Antes das audiências das quartas-feiras, João XXIII lia o evangelho
do dia. O papa levava o discurso preparado por escrito e o lia para o
público, na Sala das Bênçãos. A Sala Paulo VI não existia ainda. Depois,
ele fechava a pasta e dizia para as pessoas: "Terminamos. Agora vamos
dizer umas palavras entre nós!". E o ajudante completa que "quando ele
falava sem os papéis, suas palavras eram maravilhosas".
Quando trabalhava com Roncalli em Veneza, Gusso pediu certa vez que o
patriarca o ajudasse a encontrar outro trabalho, porque queria se casar
e estava ganhando pouco. Roncalli respondeu: "Não se preocupe. O seu
futuro está seguro, ninguém vai tocar em você". E pediu que ele lesse o
evangelho de Mateus. Depois de um ano, Roncalli virou papa e sua vida
mudou de um dia para o outro.
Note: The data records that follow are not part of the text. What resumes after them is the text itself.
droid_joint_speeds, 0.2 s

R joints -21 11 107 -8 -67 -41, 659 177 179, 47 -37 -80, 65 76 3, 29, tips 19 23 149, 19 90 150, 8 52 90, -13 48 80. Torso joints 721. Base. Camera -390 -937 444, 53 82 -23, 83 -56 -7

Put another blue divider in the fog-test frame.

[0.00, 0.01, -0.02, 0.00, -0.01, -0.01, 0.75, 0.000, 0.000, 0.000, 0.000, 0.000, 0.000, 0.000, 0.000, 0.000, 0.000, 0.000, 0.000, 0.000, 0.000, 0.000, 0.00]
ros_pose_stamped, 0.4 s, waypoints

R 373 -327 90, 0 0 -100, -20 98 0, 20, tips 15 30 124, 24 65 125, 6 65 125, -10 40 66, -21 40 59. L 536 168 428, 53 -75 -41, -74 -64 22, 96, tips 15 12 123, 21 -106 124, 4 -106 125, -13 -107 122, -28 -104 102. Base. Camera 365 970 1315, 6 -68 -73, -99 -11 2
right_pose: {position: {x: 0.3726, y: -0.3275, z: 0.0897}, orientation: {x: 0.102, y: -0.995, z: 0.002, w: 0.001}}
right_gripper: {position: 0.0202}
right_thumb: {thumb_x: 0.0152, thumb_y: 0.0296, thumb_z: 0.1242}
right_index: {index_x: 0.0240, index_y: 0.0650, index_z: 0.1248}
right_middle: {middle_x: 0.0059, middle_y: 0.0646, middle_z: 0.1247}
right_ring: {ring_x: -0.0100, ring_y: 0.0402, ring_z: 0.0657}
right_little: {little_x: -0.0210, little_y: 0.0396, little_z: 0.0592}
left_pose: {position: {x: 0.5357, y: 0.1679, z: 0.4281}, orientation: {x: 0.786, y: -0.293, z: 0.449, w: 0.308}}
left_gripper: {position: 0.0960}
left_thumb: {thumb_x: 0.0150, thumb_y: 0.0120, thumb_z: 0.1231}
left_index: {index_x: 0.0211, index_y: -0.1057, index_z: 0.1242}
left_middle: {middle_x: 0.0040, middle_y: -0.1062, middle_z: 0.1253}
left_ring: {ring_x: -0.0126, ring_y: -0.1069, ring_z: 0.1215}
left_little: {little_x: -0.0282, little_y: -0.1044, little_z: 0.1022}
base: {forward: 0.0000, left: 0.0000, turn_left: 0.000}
O papa quis que o ajudante continuasse
sempre próximo, em especial quando adoeceu. Naquela época, Gusso lia o
Osservatore Romano à noite para o papa enfermo.
O ex-ajudante se lembra também da primeira impressão de Roncalli como
papa: "Olhamos para fora e vimos a Praça de São Pedro vazia e escura".
Para ele foi uma "decepção", porque estava acostumado com Veneza, onde a
Praça de São Marcos estava sempre cheia de música e luzes.
Gusso contou que João XXIII só "lhe puxou as orelhas" uma vez, dois
dias antes de morrer. Naqueles dias, seus irmãos e sua irmã foram
visitá-lo. Depois, ele conversou com Gusso, que recorda: "Ele me deu um
pequeno sermão. O que não tinha me dito em dez anos, ele me disse antes
de morrer: pediu que eu recorresse mais aos sacramentos. E falou também:
‘Não se apegue ao dinheiro, porque com o dinheiro você não vai fazer
nada na vida’. E disse: ‘Se você precisar, em qualquer momento, me
chame, que eu vou responder’. E ele cumpriu, porque em vários problemas
da vida eu fui pedir socorro e ele sempre me respondeu".
Ao terminar seu testemunho, Gusso declarou que o papa Francisco se
parece muito com João XXIII: "Ele tem a mesma bondade, se preocupa muito
com os pobres e com os humildes". E contou que, depois de participar de
uma missa com Francisco, foi saudá-lo e lhe disse: "O senhor é quase
igual ao papa João". O papa argentino respondeu dando a sua simpática e
característica risada.
(02 de Abril de 2014) © Innovative Media Inc.